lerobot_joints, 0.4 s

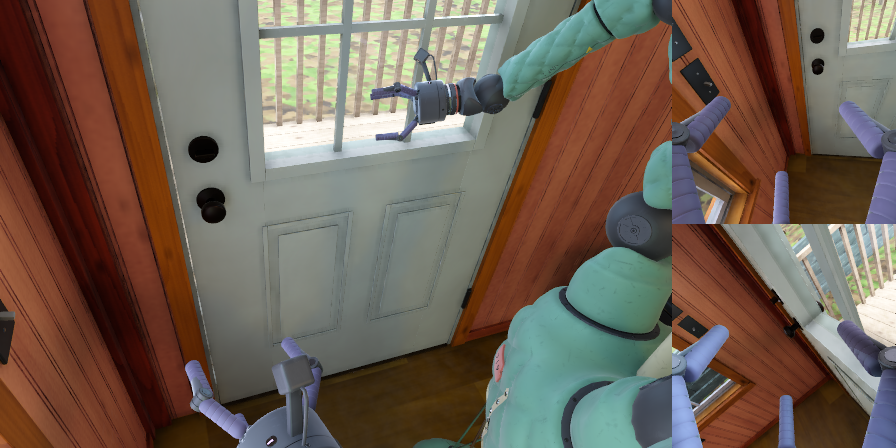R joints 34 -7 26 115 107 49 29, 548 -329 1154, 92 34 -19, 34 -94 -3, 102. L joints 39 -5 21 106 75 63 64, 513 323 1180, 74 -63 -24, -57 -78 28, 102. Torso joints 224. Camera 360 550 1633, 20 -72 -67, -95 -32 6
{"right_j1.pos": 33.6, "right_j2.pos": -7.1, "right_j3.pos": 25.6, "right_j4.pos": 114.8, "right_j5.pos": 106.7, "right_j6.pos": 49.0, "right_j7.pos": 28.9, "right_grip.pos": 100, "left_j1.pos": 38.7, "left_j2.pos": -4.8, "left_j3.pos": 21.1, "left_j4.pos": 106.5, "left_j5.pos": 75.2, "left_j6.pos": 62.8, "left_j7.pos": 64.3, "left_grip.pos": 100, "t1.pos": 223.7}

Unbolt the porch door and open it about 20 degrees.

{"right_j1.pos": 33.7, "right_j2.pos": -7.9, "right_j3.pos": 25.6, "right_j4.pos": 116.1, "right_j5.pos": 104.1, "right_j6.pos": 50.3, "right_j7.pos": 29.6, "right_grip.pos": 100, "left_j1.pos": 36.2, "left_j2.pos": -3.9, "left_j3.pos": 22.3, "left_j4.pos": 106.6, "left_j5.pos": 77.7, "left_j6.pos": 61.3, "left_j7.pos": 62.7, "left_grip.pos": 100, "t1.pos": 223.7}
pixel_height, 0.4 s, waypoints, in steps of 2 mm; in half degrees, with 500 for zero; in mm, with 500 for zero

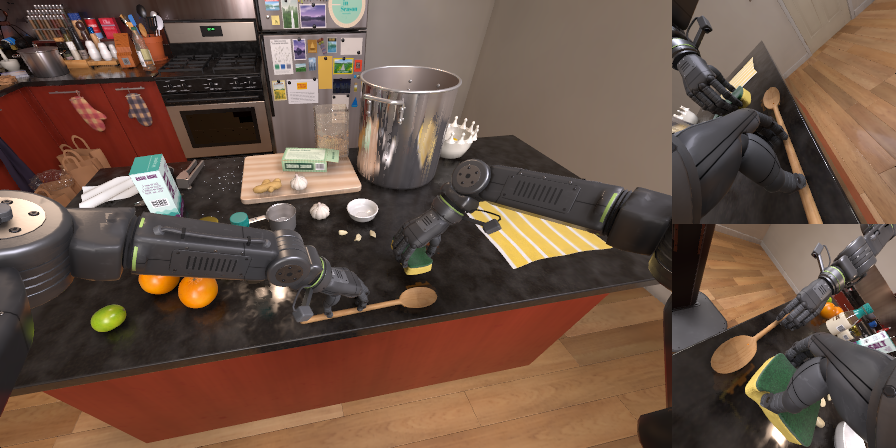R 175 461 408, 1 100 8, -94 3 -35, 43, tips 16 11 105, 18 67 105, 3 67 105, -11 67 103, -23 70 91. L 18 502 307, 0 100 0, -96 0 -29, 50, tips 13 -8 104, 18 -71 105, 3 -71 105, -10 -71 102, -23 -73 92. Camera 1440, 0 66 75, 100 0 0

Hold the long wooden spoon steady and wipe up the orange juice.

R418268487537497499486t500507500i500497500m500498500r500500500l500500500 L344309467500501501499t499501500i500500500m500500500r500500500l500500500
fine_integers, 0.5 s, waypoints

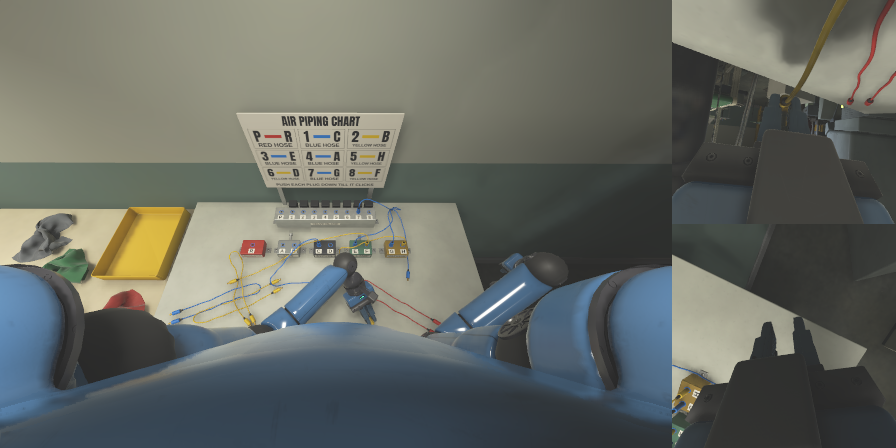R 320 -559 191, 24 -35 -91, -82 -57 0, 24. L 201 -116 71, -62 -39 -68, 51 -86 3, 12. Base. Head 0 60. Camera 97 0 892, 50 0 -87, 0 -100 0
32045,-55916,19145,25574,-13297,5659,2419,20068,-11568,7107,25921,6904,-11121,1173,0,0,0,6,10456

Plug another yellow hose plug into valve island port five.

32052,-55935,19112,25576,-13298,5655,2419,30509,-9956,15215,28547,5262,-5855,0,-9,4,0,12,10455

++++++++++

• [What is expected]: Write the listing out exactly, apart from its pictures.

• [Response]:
lerobot_joints, 0.4 s

R joints 34 -7 26 115 107 49 29, 548 -329 1154, 92 34 -19, 34 -94 -3, 102. L joints 39 -5 21 106 75 63 64, 513 323 1180, 74 -63 -24, -57 -78 28, 102. Torso joints 224. Camera 360 550 1633, 20 -72 -67, -95 -32 6
{"right_j1.pos": 33.6, "right_j2.pos": -7.1, "right_j3.pos": 25.6, "right_j4.pos": 114.8, "right_j5.pos": 106.7, "right_j6.pos": 49.0, "right_j7.pos": 28.9, "right_grip.pos": 100, "left_j1.pos": 38.7, "left_j2.pos": -4.8, "left_j3.pos": 21.1, "left_j4.pos": 106.5, "left_j5.pos": 75.2, "left_j6.pos": 62.8, "left_j7.pos": 64.3, "left_grip.pos": 100, "t1.pos": 223.7}

Unbolt the porch door and open it about 20 degrees.

{"right_j1.pos": 33.7, "right_j2.pos": -7.9, "right_j3.pos": 25.6, "right_j4.pos": 116.1, "right_j5.pos": 104.1, "right_j6.pos": 50.3, "right_j7.pos": 29.6, "right_grip.pos": 100, "left_j1.pos": 36.2, "left_j2.pos": -3.9, "left_j3.pos": 22.3, "left_j4.pos": 106.6, "left_j5.pos": 77.7, "left_j6.pos": 61.3, "left_j7.pos": 62.7, "left_grip.pos": 100, "t1.pos": 223.7}
pixel_height, 0.4 s, waypoints, in steps of 2 mm; in half degrees, with 500 for zero; in mm, with 500 for zero

R 175 461 408, 1 100 8, -94 3 -35, 43, tips 16 11 105, 18 67 105, 3 67 105, -11 67 103, -23 70 91. L 18 502 307, 0 100 0, -96 0 -29, 50, tips 13 -8 104, 18 -71 105, 3 -71 105, -10 -71 102, -23 -73 92. Camera 1440, 0 66 75, 100 0 0

Hold the long wooden spoon steady and wipe up the orange juice.

R418268487537497499486t500507500i500497500m500498500r500500500l500500500 L344309467500501501499t499501500i500500500m500500500r500500500l500500500
fine_integers, 0.5 s, waypoints

R 320 -559 191, 24 -35 -91, -82 -57 0, 24. L 201 -116 71, -62 -39 -68, 51 -86 3, 12. Base. Head 0 60. Camera 97 0 892, 50 0 -87, 0 -100 0
32045,-55916,19145,25574,-13297,5659,2419,20068,-11568,7107,25921,6904,-11121,1173,0,0,0,6,10456

Plug another yellow hose plug into valve island port five.

32052,-55935,19112,25576,-13298,5655,2419,30509,-9956,15215,28547,5262,-5855,0,-9,4,0,12,10455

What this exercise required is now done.